A product was patented on Feb. 5, 1867, giving birth to the Chappell Bros. The factory burned in 1872, and it changed hands to J.P. Warner.
In 1880 came a new machine, a spring-toothed harrow. By 1881, this was Cass County’s first stock company worth $50,000. Mass production and advertising “Dowagiac Drills and Seeders are the Leaders” stretched markets from the Columbian Exhibition in Chicago with early electrical lighting in 1893 to South America, Europe and Asia. By 1910, it boasted the largest drill factory in America.
The company in 1912 hired actor Harry Adonis to push a wheelbarrow to San Francisco from Dowagiac. Another marketing gimmick was a 55-pound, 42-inch man, 27, traveling with two ponies pulling a miniature drill, which resides in SMC’s collection.
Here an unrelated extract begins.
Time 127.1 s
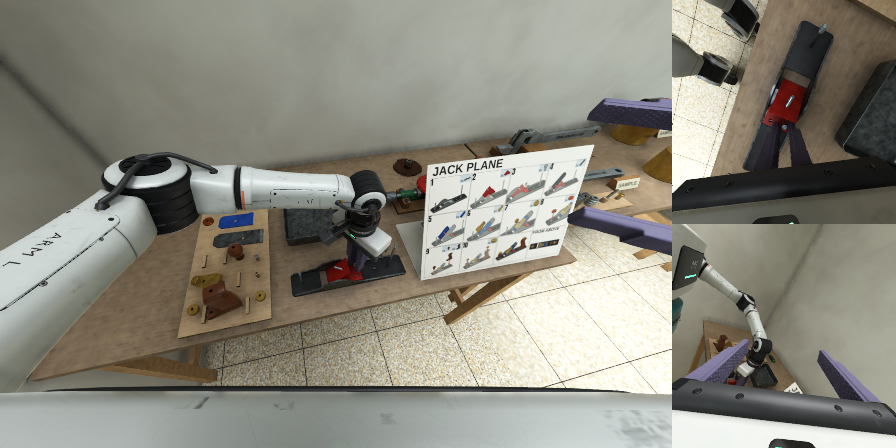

In the 20th century, the company experienced financial difficulties as horse-drawn implements gave way to internal combustion engines. Furnace Farm Corp. was its new name in 1923, when it even made water heaters, but having been owned by creditors since 1920, it went bankrupt in 1925.

Underground
Railroad
Quakers organized a secret society in the 1840s that liberated more than 100,000 people. Many former slaves settled in northern states or Canada. Major routes ran through Adrian and Battle Creek, with prominent Cass participants, including Stephen Bogue, Zachariah Shugart, Joel East and Parker Osborn.
More than 100 free blacks lived in Calvin Center. Booker T. Washington visiting Chain Lake.
A spy named Carpenter from Bourbon County, Ky., preceded 13 slave catchers in 1847. They began seeking their “property” in Battle Creek portraying “improved washing machine” salesmen. They went door to door and even wore badges identifying them as “runaway slave catchers.”
Christian told about Erastus Hussey, lead conductor on the Battle Creek line, ordering them to leave and warning Shugart and Bogue. His letter didn’t arrive in time. Slave catchers in Cass captured four “fugitives,” including a woman and a baby. Greeted by angry abolitionists and free blacks, outnumbered Kentuckians surrendered and agreed to appear in court the next morning at nine. Their claim of ownership was denied.
Lawsuits were filed the following year, but they were never received compensation for their lost property.